До 1858 года (когда Диккенса, по мнению многих, как будто подменили) он никогда по собственной инициативе не порывал отношений с друзьями или знакомыми, хотя двое из них вели себя так, что ему порой было трудно найти с ними общий язык. Одним из них был Дуглас Джеролд, не согласившийся с его выступлениями против публичных казней[171]. Несколько месяцев Джеролд не разговаривал с ним. Потом в один прекрасный день они встретились в клубе, где оба угощали обедом своих друзей. Сидели они спиною друг к другу. Внезапно Джеролд круто повернулся на стуле и сказал: «Помиримся, Диккенс, ради бога! Жизнь и так коротка». Они пожали друг другу руки. Вторым был Джордж Крукшенк, тоже любивший затевать бури в стакане воды. В молодости они с Диккенсом были неразлучны, и Диккенс не раз до слез потешал своих гостей, рассказывая об одной церемонии, на которой ему довелось побывать вместе с Крукшенком. Умер Уильям Хоуп, издатель и литератор, и Диккенсу с Крукшенком предстояло проводить его в последний путь. Ехать нужно было пять миль.

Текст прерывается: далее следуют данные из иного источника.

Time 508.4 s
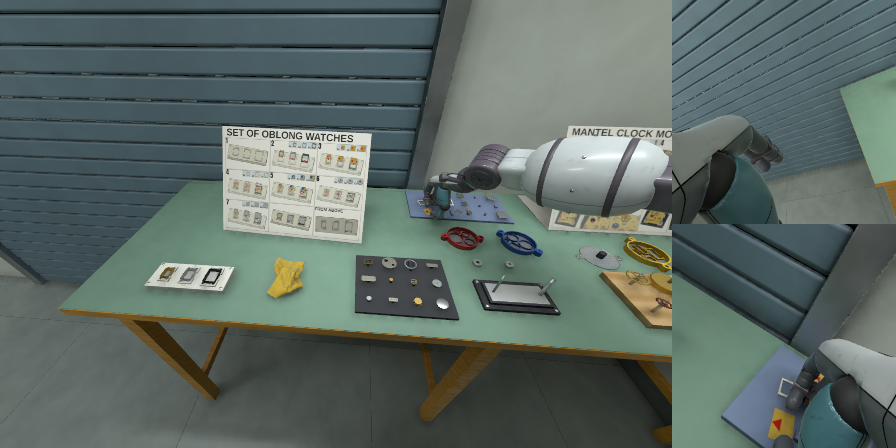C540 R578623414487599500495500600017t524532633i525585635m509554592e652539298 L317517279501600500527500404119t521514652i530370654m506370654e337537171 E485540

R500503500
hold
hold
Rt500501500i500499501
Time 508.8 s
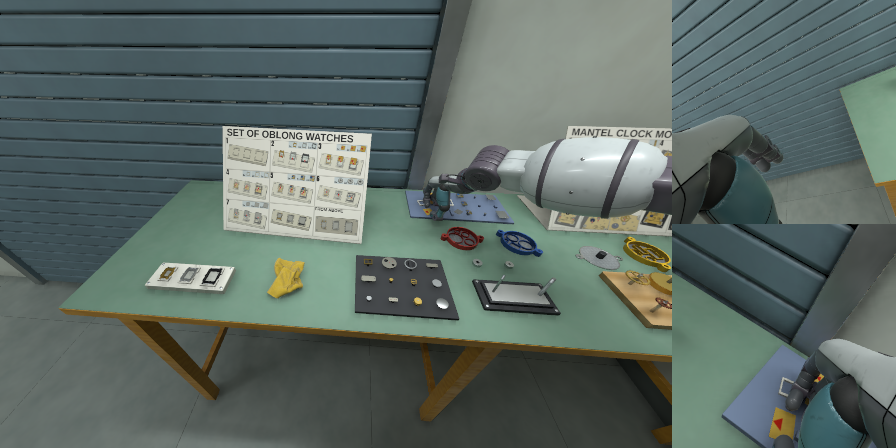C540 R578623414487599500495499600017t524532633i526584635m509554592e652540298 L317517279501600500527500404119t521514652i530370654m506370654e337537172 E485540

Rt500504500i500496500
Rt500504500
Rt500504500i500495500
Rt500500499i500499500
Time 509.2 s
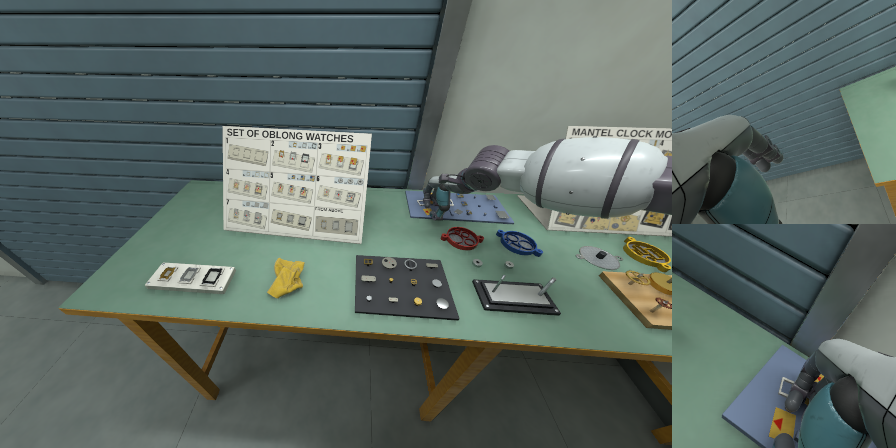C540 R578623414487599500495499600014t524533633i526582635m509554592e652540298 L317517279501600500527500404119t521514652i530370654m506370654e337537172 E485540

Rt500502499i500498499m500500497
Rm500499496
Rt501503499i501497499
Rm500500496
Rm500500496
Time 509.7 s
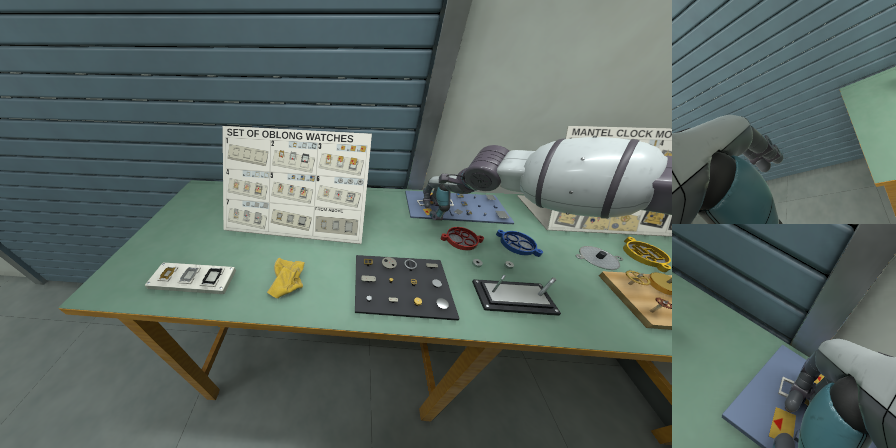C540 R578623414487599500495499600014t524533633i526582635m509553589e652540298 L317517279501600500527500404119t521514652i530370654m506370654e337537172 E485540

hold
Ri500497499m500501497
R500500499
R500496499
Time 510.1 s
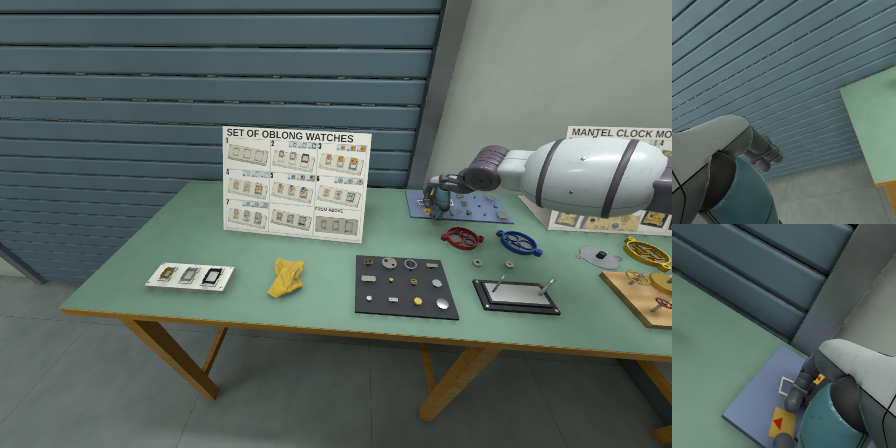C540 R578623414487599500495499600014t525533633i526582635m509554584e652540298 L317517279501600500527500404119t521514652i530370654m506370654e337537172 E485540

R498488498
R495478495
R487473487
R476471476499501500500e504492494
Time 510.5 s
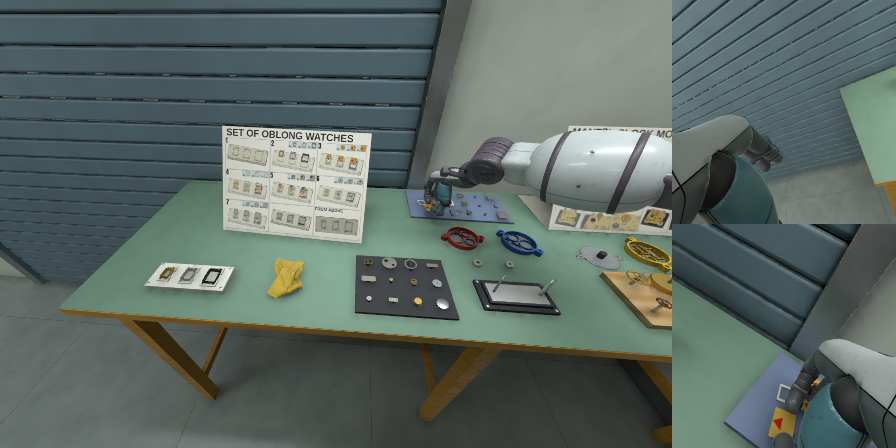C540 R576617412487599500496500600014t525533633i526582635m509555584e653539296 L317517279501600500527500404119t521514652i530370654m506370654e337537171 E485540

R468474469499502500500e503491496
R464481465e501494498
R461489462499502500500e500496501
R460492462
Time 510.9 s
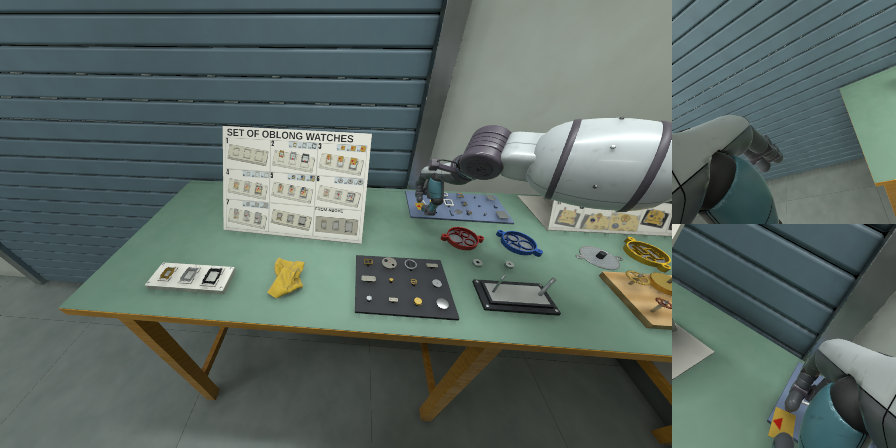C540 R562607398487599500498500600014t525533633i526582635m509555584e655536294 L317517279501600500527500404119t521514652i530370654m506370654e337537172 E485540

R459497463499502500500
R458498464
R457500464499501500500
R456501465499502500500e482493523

«Ну и денек тогда выдался! Нужно отдать справедливость матушке природе: такие дни часто бывают только в наших местах. Грязь, туман, сырость, темнотища, холод пробирает до костей — одним словом, со всех точек зрения непередаваемая мерзость. А у Крукшенка, надо вам сказать, огромнейшие бакенбарды, которые в такую погоду понуро свисают вниз, расползаются по всей шее и торчат, как полуразоренное птичье гнездо. Вид у него и в самые счастливые минуты довольно странный, но уж когда он основательно помокнет на дожде, получается что-то неописуемое — устоять невозможно. Он одновременно и весел (как всегда в моем обществе), и скорбит (все-таки, знаете, едем на похороны), и при этом все время отпускает самые странные замечания, какие только можно себе представить. И не то чтобы из желания сострить, а скорее в философском плане. Умора невозможная, я всю дорогу просто плакал от смеха. Гробовщик нарядил его в черное пальто и нацепил на его шляпу длинную черную креповую ленту. («Изумительный тип этот гробовщик. Надо бы сделать с него набросок», — прошептал мне Крукшенк со слезами на глазах: ведь они с Хоупом были знакомы столько лет!) Тут я по-настоящему испугался, как бы мне не пришлось немедленно убраться восвояси. Но ничего, обошлось. Вошли мы в тесную гостиную. Здесь собрались все провожающие, и, видит бог, нам уж было не до смеха. В одном углу горько плачут вдова и сиротки, а в другом равнодушно беседуют участники похоронной процессии, которые явились сюда только ради приличия и которым до покойного столько же дела, как, скажем, катафалку. Ужасающий контраст, смотреть больно. Был здесь и священник-диссидент[172] (преподобный Томас Бинни) в полном облачении и с библией под мышкой. Едва мы расселись по местам, как преподобный Бинни громко и выразительно говорит, обращаясь к Крукшенку:
— Мистер Крукшенк, видели вы сегодня статью, посвященную нашему усопшему другу и напечатанную во всех утренних газетах?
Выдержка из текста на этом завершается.